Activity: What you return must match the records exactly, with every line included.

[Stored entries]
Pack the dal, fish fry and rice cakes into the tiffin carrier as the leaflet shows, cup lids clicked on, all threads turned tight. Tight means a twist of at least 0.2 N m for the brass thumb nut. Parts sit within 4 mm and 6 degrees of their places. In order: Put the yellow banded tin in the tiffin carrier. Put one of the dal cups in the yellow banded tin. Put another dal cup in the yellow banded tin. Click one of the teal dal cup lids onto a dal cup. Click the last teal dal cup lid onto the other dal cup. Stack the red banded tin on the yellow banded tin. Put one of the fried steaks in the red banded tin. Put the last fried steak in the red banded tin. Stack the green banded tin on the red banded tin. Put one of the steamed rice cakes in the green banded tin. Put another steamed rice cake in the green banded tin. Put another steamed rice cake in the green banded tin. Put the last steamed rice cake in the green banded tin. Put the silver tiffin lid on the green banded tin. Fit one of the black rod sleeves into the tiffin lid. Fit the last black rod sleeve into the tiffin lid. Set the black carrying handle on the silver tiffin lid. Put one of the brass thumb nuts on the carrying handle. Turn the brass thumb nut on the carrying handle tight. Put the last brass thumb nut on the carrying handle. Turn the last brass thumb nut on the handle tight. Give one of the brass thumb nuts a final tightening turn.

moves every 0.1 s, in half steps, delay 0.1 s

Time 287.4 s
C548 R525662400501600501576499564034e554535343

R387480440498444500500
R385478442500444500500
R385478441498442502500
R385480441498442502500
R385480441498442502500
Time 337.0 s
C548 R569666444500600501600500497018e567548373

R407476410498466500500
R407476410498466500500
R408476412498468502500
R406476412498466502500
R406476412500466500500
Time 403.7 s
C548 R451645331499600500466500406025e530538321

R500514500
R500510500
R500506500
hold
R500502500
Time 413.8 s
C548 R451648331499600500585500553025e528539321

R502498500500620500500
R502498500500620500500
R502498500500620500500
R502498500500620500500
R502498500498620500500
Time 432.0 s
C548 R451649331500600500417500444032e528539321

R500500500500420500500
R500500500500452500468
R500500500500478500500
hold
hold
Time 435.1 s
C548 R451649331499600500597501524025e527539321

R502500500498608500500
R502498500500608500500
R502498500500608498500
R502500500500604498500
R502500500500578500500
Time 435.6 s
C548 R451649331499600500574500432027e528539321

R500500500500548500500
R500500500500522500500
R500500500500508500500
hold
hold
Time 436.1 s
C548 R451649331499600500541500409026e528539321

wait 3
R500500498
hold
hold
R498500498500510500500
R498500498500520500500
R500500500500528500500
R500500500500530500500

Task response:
Pack the dal, fish fry and rice cakes into the tiffin carrier as the leaflet shows, cup lids clicked on, all threads turned tight. Tight means a twist of at least 0.2 N m for the brass thumb nut. Parts sit within 4 mm and 6 degrees of their places. In order: Put the yellow banded tin in the tiffin carrier. Put one of the dal cups in the yellow banded tin. Put another dal cup in the yellow banded tin. Click one of the teal dal cup lids onto a dal cup. Click the last teal dal cup lid onto the other dal cup. Stack the red banded tin on the yellow banded tin. Put one of the fried steaks in the red banded tin. Put the last fried steak in the red banded tin. Stack the green banded tin on the red banded tin. Put one of the steamed rice cakes in the green banded tin. Put another steamed rice cake in the green banded tin. Put another steamed rice cake in the green banded tin. Put the last steamed rice cake in the green banded tin. Put the silver tiffin lid on the green banded tin. Fit one of the black rod sleeves into the tiffin lid. Fit the last black rod sleeve into the tiffin lid. Set the black carrying handle on the silver tiffin lid. Put one of the brass thumb nuts on the carrying handle. Turn the brass thumb nut on the carrying handle tight. Put the last brass thumb nut on the carrying handle. Turn the last brass thumb nut on the handle tight. Give one of the brass thumb nuts a final tightening turn.

moves every 0.1 s, in half steps, delay 0.1 s

Time 287.4 s
C548 R525662400501600501576499564034e554535343

R387480440498444500500
R385478442500444500500
R385478441498442502500
R385480441498442502500
R385480441498442502500
Time 337.0 s
C548 R569666444500600501600500497018e567548373

R407476410498466500500
R407476410498466500500
R408476412498468502500
R406476412498466502500
R406476412500466500500
Time 403.7 s
C548 R451645331499600500466500406025e530538321

R500514500
R500510500
R500506500
hold
R500502500
Time 413.8 s
C548 R451648331499600500585500553025e528539321

R502498500500620500500
R502498500500620500500
R502498500500620500500
R502498500500620500500
R502498500498620500500
Time 432.0 s
C548 R451649331500600500417500444032e528539321

R500500500500420500500
R500500500500452500468
R500500500500478500500
hold
hold
Time 435.1 s
C548 R451649331499600500597501524025e527539321

R502500500498608500500
R502498500500608500500
R502498500500608498500
R502500500500604498500
R502500500500578500500
Time 435.6 s
C548 R451649331499600500574500432027e528539321

R500500500500548500500
R500500500500522500500
R500500500500508500500
hold
hold
Time 436.1 s
C548 R451649331499600500541500409026e528539321

wait 3
R500500498
hold
hold
R498500498500510500500
R498500498500520500500
R500500500500528500500
R500500500500530500500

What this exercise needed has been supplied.